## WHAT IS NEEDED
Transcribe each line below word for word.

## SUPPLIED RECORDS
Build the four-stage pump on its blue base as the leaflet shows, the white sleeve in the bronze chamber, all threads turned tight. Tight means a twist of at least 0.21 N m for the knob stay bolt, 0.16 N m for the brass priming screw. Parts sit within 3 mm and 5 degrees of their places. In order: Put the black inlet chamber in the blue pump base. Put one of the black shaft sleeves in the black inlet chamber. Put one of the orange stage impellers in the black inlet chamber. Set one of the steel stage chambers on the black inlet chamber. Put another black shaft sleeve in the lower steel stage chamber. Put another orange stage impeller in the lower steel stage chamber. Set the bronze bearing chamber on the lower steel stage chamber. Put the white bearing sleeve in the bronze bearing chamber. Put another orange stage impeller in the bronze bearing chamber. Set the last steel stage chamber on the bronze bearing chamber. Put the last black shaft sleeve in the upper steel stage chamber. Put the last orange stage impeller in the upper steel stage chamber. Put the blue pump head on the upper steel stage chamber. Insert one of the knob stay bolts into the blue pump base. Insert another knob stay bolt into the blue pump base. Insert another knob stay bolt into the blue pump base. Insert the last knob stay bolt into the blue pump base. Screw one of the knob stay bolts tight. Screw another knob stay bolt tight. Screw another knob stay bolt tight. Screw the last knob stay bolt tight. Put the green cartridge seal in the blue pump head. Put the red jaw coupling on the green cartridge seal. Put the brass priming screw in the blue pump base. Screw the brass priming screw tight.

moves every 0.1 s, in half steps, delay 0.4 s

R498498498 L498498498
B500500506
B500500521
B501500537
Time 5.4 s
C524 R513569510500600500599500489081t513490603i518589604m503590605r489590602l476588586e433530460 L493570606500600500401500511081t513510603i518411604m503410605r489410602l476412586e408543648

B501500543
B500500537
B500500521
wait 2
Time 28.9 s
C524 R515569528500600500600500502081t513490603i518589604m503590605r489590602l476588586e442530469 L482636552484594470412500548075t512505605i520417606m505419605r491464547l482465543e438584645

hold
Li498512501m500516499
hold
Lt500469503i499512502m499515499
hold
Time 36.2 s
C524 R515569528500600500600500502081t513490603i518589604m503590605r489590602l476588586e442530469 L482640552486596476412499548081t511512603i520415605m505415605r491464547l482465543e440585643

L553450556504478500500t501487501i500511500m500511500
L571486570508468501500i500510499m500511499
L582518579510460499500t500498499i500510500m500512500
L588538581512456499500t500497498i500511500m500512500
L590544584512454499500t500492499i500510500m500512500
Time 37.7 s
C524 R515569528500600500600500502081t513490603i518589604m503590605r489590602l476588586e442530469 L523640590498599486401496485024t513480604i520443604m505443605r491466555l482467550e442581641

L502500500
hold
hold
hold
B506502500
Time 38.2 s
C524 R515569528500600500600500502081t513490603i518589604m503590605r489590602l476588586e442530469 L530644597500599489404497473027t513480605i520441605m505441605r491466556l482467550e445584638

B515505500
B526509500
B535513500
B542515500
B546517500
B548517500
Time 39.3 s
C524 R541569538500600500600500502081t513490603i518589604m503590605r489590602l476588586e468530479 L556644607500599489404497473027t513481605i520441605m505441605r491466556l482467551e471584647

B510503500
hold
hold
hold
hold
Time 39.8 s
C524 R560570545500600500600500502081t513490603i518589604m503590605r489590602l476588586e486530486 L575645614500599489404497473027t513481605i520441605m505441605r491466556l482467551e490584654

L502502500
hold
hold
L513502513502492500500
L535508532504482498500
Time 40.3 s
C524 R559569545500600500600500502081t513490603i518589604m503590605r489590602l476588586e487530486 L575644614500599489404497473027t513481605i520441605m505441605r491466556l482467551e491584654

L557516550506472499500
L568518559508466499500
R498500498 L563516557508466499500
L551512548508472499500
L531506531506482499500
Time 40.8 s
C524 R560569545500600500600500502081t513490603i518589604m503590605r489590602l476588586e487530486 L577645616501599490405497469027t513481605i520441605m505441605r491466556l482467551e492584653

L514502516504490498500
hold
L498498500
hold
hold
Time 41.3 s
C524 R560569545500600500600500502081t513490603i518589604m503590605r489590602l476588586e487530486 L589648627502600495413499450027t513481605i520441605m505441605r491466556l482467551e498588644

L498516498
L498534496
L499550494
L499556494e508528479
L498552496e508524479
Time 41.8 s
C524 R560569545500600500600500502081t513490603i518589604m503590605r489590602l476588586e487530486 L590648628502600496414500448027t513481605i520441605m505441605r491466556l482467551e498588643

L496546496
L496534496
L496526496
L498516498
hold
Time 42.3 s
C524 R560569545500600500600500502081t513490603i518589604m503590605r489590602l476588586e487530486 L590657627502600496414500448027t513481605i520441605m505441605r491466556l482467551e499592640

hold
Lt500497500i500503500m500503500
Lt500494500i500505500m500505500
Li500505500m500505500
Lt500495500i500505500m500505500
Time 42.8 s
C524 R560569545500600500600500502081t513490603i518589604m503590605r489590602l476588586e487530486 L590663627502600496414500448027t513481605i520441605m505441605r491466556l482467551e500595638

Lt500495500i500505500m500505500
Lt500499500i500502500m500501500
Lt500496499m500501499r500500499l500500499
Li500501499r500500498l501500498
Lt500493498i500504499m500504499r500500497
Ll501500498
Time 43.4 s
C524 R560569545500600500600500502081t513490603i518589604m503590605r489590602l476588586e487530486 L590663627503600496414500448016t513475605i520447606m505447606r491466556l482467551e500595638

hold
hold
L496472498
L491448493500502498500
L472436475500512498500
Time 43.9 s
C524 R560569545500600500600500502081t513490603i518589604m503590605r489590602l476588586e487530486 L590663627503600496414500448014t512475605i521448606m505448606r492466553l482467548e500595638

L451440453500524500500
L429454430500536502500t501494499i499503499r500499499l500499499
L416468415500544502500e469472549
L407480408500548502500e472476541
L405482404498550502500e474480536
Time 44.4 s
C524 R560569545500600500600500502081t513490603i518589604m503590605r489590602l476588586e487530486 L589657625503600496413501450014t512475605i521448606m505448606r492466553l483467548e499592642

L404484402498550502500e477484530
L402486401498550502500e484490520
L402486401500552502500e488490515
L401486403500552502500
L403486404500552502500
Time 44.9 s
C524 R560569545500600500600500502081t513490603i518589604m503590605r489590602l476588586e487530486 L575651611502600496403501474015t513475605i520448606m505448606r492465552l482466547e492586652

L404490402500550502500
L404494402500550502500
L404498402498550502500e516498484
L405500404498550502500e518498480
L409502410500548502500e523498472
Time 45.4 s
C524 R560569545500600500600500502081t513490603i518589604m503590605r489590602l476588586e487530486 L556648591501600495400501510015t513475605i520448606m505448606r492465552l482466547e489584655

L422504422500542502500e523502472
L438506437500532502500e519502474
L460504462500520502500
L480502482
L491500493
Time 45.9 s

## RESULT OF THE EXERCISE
Build the four-stage pump on its blue base as the leaflet shows, the white sleeve in the bronze chamber, all threads turned tight. Tight means a twist of at least 0.21 N m for the knob stay bolt, 0.16 N m for the brass priming screw. Parts sit within 3 mm and 5 degrees of their places. In order: Put the black inlet chamber in the blue pump base. Put one of the black shaft sleeves in the black inlet chamber. Put one of the orange stage impellers in the black inlet chamber. Set one of the steel stage chambers on the black inlet chamber. Put another black shaft sleeve in the lower steel stage chamber. Put another orange stage impeller in the lower steel stage chamber. Set the bronze bearing chamber on the lower steel stage chamber. Put the white bearing sleeve in the bronze bearing chamber. Put another orange stage impeller in the bronze bearing chamber. Set the last steel stage chamber on the bronze bearing chamber. Put the last black shaft sleeve in the upper steel stage chamber. Put the last orange stage impeller in the upper steel stage chamber. Put the blue pump head on the upper steel stage chamber. Insert one of the knob stay bolts into the blue pump base. Insert another knob stay bolt into the blue pump base. Insert another knob stay bolt into the blue pump base. Insert the last knob stay bolt into the blue pump base. Screw one of the knob stay bolts tight. Screw another knob stay bolt tight. Screw another knob stay bolt tight. Screw the last knob stay bolt tight. Put the green cartridge seal in the blue pump head. Put the red jaw coupling on the green cartridge seal. Put the brass priming screw in the blue pump base. Screw the brass priming screw tight.

moves every 0.1 s, in half steps, delay 0.4 s

R498498498 L498498498
B500500506
B500500521
B501500537
Time 5.4 s
C524 R513569510500600500599500489081t513490603i518589604m503590605r489590602l476588586e433530460 L493570606500600500401500511081t513510603i518411604m503410605r489410602l476412586e408543648

B501500543
B500500537
B500500521
wait 2
Time 28.9 s
C524 R515569528500600500600500502081t513490603i518589604m503590605r489590602l476588586e442530469 L482636552484594470412500548075t512505605i520417606m505419605r491464547l482465543e438584645

hold
Li498512501m500516499
hold
Lt500469503i499512502m499515499
hold
Time 36.2 s
C524 R515569528500600500600500502081t513490603i518589604m503590605r489590602l476588586e442530469 L482640552486596476412499548081t511512603i520415605m505415605r491464547l482465543e440585643

L553450556504478500500t501487501i500511500m500511500
L571486570508468501500i500510499m500511499
L582518579510460499500t500498499i500510500m500512500
L588538581512456499500t500497498i500511500m500512500
L590544584512454499500t500492499i500510500m500512500
Time 37.7 s
C524 R515569528500600500600500502081t513490603i518589604m503590605r489590602l476588586e442530469 L523640590498599486401496485024t513480604i520443604m505443605r491466555l482467550e442581641

L502500500
hold
hold
hold
B506502500
Time 38.2 s
C524 R515569528500600500600500502081t513490603i518589604m503590605r489590602l476588586e442530469 L530644597500599489404497473027t513480605i520441605m505441605r491466556l482467550e445584638

B515505500
B526509500
B535513500
B542515500
B546517500
B548517500
Time 39.3 s
C524 R541569538500600500600500502081t513490603i518589604m503590605r489590602l476588586e468530479 L556644607500599489404497473027t513481605i520441605m505441605r491466556l482467551e471584647

B510503500
hold
hold
hold
hold
Time 39.8 s
C524 R560570545500600500600500502081t513490603i518589604m503590605r489590602l476588586e486530486 L575645614500599489404497473027t513481605i520441605m505441605r491466556l482467551e490584654

L502502500
hold
hold
L513502513502492500500
L535508532504482498500
Time 40.3 s
C524 R559569545500600500600500502081t513490603i518589604m503590605r489590602l476588586e487530486 L575644614500599489404497473027t513481605i520441605m505441605r491466556l482467551e491584654

L557516550506472499500
L568518559508466499500
R498500498 L563516557508466499500
L551512548508472499500
L531506531506482499500
Time 40.8 s
C524 R560569545500600500600500502081t513490603i518589604m503590605r489590602l476588586e487530486 L577645616501599490405497469027t513481605i520441605m505441605r491466556l482467551e492584653

L514502516504490498500
hold
L498498500
hold
hold
Time 41.3 s
C524 R560569545500600500600500502081t513490603i518589604m503590605r489590602l476588586e487530486 L589648627502600495413499450027t513481605i520441605m505441605r491466556l482467551e498588644

L498516498
L498534496
L499550494
L499556494e508528479
L498552496e508524479
Time 41.8 s
C524 R560569545500600500600500502081t513490603i518589604m503590605r489590602l476588586e487530486 L590648628502600496414500448027t513481605i520441605m505441605r491466556l482467551e498588643

L496546496
L496534496
L496526496
L498516498
hold
Time 42.3 s
C524 R560569545500600500600500502081t513490603i518589604m503590605r489590602l476588586e487530486 L590657627502600496414500448027t513481605i520441605m505441605r491466556l482467551e499592640

hold
Lt500497500i500503500m500503500
Lt500494500i500505500m500505500
Li500505500m500505500
Lt500495500i500505500m500505500
Time 42.8 s
C524 R560569545500600500600500502081t513490603i518589604m503590605r489590602l476588586e487530486 L590663627502600496414500448027t513481605i520441605m505441605r491466556l482467551e500595638

Lt500495500i500505500m500505500
Lt500499500i500502500m500501500
Lt500496499m500501499r500500499l500500499
Li500501499r500500498l501500498
Lt500493498i500504499m500504499r500500497
Ll501500498
Time 43.4 s
C524 R560569545500600500600500502081t513490603i518589604m503590605r489590602l476588586e487530486 L590663627503600496414500448016t513475605i520447606m505447606r491466556l482467551e500595638

hold
hold
L496472498
L491448493500502498500
L472436475500512498500
Time 43.9 s
C524 R560569545500600500600500502081t513490603i518589604m503590605r489590602l476588586e487530486 L590663627503600496414500448014t512475605i521448606m505448606r492466553l482467548e500595638

L451440453500524500500
L429454430500536502500t501494499i499503499r500499499l500499499
L416468415500544502500e469472549
L407480408500548502500e472476541
L405482404498550502500e474480536
Time 44.4 s
C524 R560569545500600500600500502081t513490603i518589604m503590605r489590602l476588586e487530486 L589657625503600496413501450014t512475605i521448606m505448606r492466553l483467548e499592642

L404484402498550502500e477484530
L402486401498550502500e484490520
L402486401500552502500e488490515
L401486403500552502500
L403486404500552502500
Time 44.9 s
C524 R560569545500600500600500502081t513490603i518589604m503590605r489590602l476588586e487530486 L575651611502600496403501474015t513475605i520448606m505448606r492465552l482466547e492586652

L404490402500550502500
L404494402500550502500
L404498402498550502500e516498484
L405500404498550502500e518498480
L409502410500548502500e523498472
Time 45.4 s
C524 R560569545500600500600500502081t513490603i518589604m503590605r489590602l476588586e487530486 L556648591501600495400501510015t513475605i520448606m505448606r492465552l482466547e489584655

L422504422500542502500e523502472
L438506437500532502500e519502474
L460504462500520502500
L480502482
L491500493
Time 45.9 s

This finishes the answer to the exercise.